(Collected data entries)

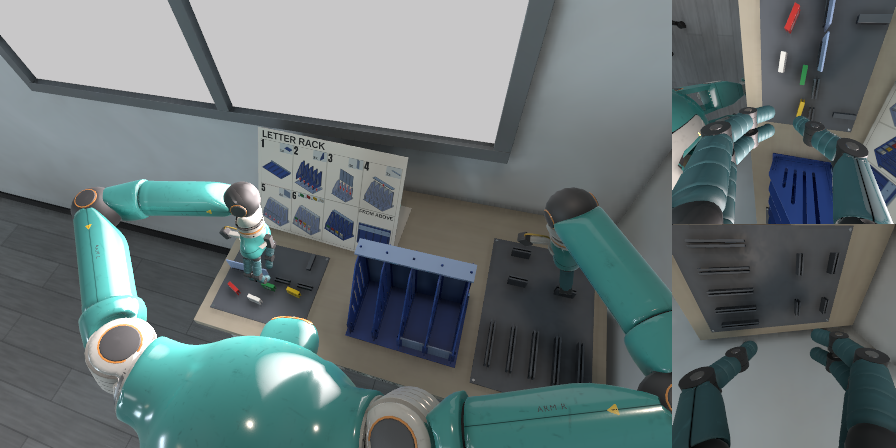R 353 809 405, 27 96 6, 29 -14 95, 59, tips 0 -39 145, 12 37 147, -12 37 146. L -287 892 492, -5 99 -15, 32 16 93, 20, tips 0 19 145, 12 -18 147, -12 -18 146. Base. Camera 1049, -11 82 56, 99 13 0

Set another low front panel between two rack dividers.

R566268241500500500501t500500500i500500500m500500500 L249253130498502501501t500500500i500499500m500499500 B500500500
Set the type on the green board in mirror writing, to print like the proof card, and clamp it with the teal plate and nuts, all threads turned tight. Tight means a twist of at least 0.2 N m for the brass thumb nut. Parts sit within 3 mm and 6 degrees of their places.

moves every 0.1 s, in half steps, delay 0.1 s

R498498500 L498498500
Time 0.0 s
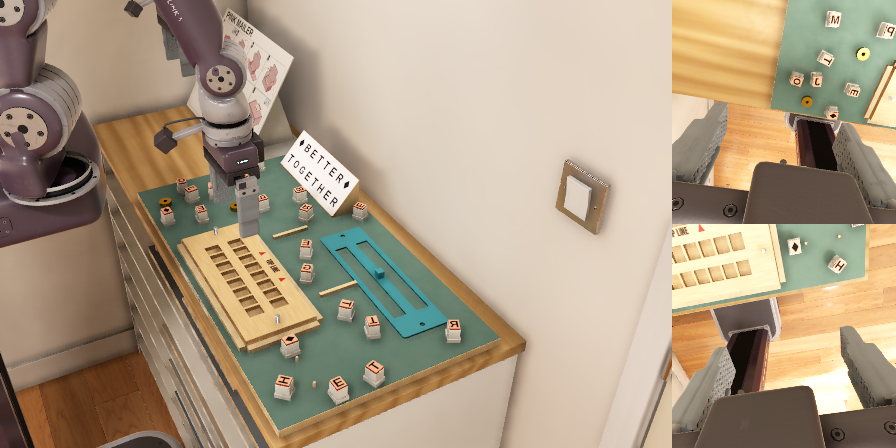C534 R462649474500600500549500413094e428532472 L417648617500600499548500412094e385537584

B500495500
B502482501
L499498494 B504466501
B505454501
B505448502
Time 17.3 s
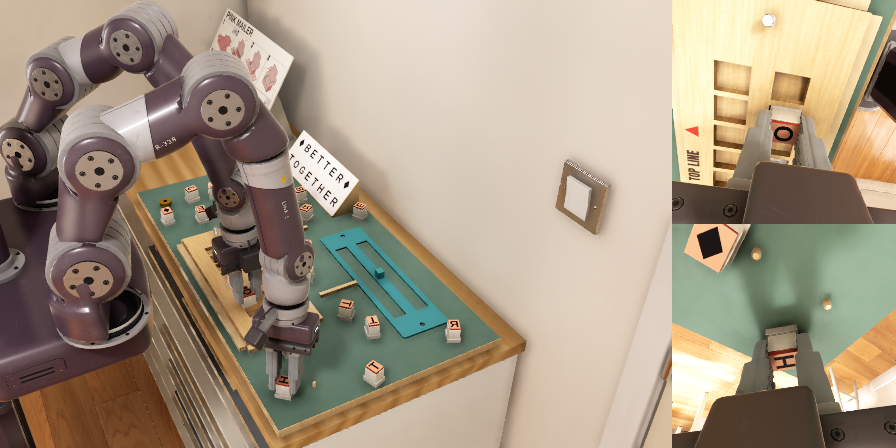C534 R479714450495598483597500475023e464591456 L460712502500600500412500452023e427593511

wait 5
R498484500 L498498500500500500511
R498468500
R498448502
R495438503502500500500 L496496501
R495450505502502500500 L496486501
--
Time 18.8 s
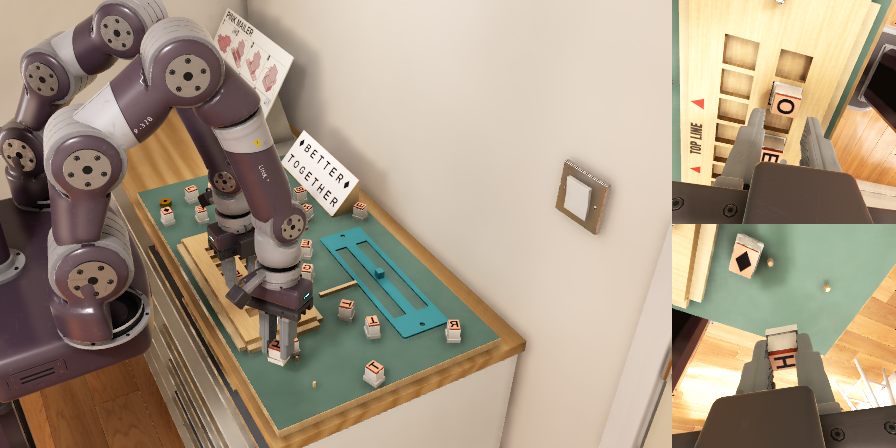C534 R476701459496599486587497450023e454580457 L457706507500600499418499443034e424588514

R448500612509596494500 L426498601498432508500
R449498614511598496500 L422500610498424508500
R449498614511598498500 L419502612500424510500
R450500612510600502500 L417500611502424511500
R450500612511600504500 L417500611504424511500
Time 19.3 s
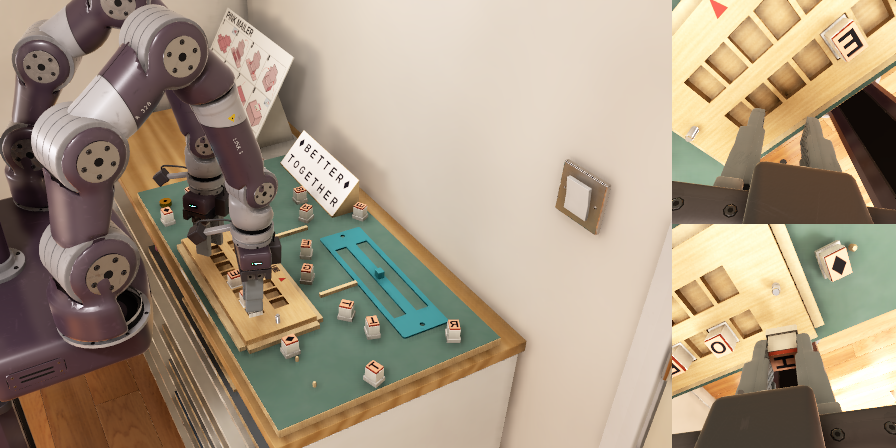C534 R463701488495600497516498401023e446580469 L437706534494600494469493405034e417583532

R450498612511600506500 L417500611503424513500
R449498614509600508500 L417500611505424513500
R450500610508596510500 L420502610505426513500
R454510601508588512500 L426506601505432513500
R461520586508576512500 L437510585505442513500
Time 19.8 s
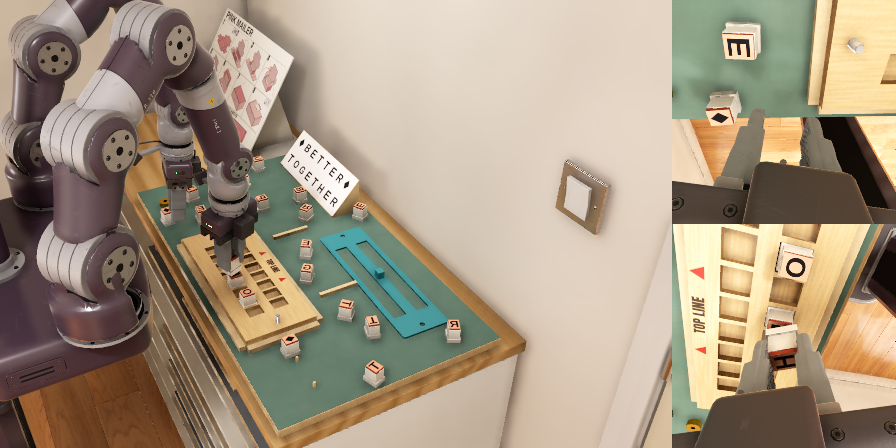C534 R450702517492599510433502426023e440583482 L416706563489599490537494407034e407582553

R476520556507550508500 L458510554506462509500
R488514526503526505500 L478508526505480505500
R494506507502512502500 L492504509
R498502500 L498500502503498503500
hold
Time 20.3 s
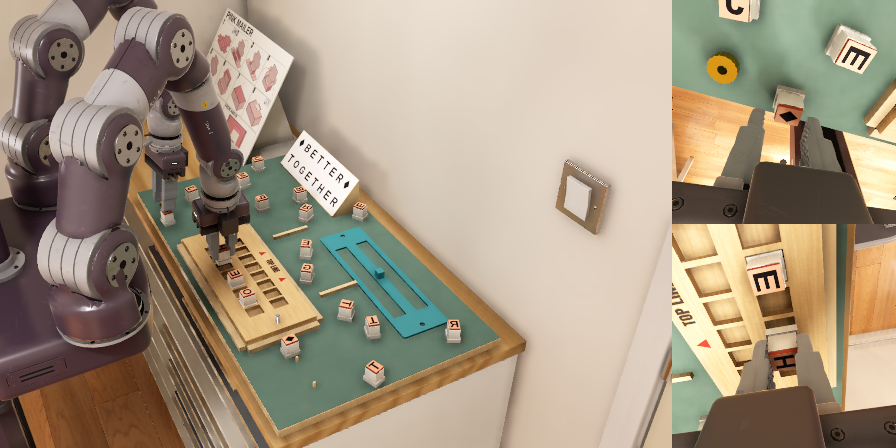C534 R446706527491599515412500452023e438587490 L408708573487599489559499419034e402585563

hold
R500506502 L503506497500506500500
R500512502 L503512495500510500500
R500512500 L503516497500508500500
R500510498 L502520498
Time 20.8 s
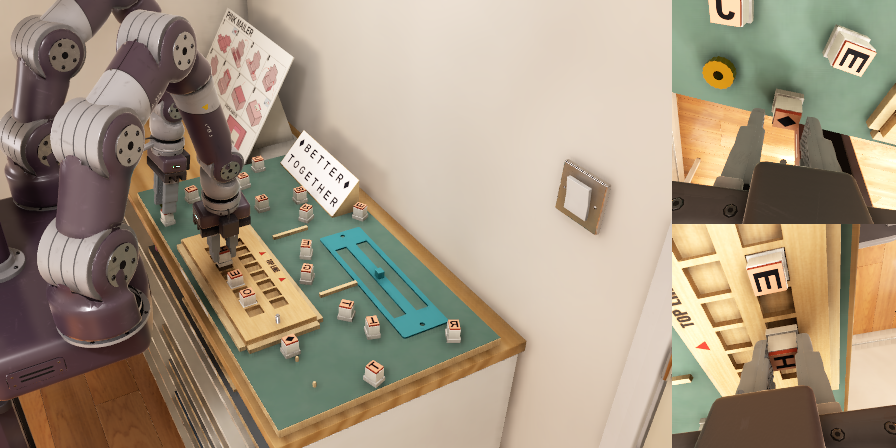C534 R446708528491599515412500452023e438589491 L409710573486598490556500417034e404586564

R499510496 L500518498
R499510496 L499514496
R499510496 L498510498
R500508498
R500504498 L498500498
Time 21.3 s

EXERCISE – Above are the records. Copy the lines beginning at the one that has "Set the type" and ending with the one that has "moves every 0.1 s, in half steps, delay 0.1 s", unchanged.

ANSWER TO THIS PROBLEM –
Set the type on the green board in mirror writing, to print like the proof card, and clamp it with the teal plate and nuts, all threads turned tight. Tight means a twist of at least 0.2 N m for the brass thumb nut. Parts sit within 3 mm and 6 degrees of their places.

moves every 0.1 s, in half steps, delay 0.1 s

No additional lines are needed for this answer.